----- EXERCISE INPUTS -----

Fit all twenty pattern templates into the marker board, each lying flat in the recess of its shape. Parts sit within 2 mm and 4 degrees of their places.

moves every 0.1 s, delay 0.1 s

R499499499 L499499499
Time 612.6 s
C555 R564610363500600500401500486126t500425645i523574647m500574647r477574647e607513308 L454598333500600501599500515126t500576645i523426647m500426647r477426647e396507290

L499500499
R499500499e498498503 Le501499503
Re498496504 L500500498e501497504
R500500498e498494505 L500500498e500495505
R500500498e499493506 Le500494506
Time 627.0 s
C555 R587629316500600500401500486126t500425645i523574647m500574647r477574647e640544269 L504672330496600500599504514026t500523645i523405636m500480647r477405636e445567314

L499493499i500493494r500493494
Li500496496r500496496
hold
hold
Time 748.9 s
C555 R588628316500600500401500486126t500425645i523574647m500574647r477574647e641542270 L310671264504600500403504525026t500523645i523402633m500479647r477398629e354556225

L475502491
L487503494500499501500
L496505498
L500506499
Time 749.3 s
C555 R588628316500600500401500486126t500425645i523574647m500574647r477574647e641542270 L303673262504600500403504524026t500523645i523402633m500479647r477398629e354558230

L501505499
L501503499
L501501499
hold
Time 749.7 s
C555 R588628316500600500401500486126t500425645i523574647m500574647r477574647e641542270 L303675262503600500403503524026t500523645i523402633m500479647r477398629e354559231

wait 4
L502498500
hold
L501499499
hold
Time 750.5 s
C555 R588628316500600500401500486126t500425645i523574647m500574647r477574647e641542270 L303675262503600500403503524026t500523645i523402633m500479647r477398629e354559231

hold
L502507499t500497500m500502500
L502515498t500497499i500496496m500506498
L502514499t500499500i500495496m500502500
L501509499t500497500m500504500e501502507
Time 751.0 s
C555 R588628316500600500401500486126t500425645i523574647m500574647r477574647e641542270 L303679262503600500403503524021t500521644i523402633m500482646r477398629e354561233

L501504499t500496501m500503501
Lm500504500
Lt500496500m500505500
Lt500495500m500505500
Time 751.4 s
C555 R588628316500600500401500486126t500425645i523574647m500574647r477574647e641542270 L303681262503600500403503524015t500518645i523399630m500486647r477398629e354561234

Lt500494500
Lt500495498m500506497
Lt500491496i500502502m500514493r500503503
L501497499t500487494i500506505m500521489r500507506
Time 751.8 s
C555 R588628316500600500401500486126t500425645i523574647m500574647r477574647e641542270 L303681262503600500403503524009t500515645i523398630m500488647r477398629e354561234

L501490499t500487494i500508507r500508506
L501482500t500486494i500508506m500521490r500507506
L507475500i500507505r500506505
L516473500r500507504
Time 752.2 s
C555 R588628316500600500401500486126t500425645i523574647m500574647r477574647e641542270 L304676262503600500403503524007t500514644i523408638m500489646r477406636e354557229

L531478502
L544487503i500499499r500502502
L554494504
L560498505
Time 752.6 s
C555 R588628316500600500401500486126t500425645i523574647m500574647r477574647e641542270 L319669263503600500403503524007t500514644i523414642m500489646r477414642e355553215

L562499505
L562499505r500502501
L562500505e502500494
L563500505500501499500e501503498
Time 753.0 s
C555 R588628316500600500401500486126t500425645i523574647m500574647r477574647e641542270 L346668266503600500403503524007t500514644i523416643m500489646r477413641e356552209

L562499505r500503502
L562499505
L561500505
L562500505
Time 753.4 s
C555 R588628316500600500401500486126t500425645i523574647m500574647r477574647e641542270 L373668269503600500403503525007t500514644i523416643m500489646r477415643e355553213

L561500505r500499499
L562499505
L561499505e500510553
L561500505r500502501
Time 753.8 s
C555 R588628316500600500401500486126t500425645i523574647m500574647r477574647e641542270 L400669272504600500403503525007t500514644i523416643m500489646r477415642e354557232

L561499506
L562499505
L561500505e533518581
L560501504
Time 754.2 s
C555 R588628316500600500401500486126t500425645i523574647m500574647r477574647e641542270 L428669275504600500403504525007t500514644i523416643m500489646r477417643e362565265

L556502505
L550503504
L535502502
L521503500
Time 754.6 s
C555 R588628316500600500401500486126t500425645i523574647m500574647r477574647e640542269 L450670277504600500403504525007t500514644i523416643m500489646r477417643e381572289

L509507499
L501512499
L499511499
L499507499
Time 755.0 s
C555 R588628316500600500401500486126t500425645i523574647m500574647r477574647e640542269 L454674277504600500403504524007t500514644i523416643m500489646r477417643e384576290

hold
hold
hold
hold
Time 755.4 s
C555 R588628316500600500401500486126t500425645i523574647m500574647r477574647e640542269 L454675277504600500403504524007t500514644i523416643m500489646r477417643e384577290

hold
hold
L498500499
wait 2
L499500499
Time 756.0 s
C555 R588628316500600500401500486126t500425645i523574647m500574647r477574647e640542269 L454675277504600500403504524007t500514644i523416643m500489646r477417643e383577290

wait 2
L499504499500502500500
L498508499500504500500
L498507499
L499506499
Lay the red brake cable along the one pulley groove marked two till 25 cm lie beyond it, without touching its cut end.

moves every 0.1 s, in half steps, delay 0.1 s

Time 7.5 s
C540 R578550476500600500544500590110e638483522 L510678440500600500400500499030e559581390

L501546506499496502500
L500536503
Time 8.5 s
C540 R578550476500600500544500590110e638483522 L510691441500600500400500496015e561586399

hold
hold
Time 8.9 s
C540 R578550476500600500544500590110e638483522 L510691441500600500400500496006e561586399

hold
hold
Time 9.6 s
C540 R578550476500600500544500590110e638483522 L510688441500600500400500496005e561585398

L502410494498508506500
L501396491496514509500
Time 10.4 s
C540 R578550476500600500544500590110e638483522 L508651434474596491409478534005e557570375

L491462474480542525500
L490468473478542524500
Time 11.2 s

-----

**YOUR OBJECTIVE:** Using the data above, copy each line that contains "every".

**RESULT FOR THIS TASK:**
moves every 0.1 s, delay 0.1 s
moves every 0.1 s, in half steps, delay 0.1 s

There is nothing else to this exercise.